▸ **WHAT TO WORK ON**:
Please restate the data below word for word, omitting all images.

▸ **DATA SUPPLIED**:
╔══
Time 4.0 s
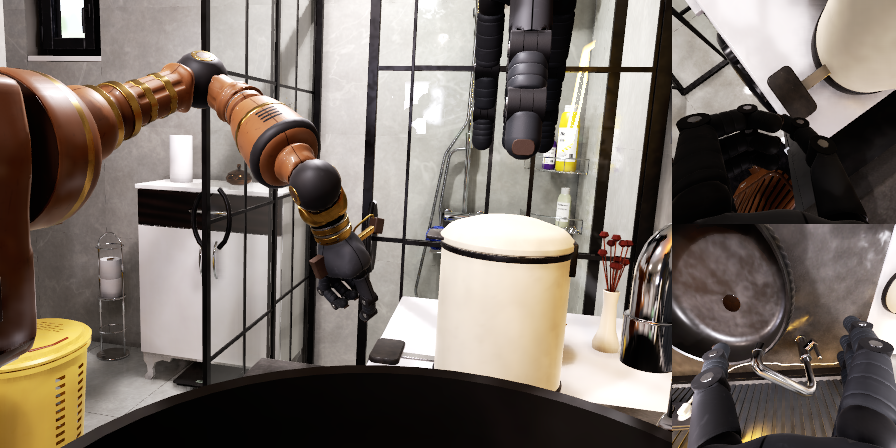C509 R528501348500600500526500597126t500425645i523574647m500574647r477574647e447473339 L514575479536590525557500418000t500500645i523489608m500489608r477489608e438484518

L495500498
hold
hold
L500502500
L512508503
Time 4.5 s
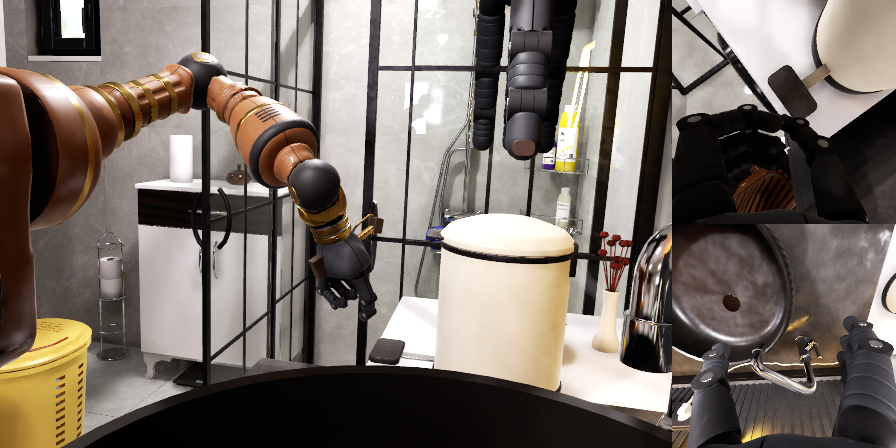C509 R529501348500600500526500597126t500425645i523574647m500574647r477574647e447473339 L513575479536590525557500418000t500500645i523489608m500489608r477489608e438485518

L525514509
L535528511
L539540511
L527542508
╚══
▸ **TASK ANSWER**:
Time 4.0 s
C509 R528501348500600500526500597126t500425645i523574647m500574647r477574647e447473339 L514575479536590525557500418000t500500645i523489608m500489608r477489608e438484518

L495500498
hold
hold
L500502500
L512508503
Time 4.5 s
C509 R529501348500600500526500597126t500425645i523574647m500574647r477574647e447473339 L513575479536590525557500418000t500500645i523489608m500489608r477489608e438485518

L525514509
L535528511
L539540511
L527542508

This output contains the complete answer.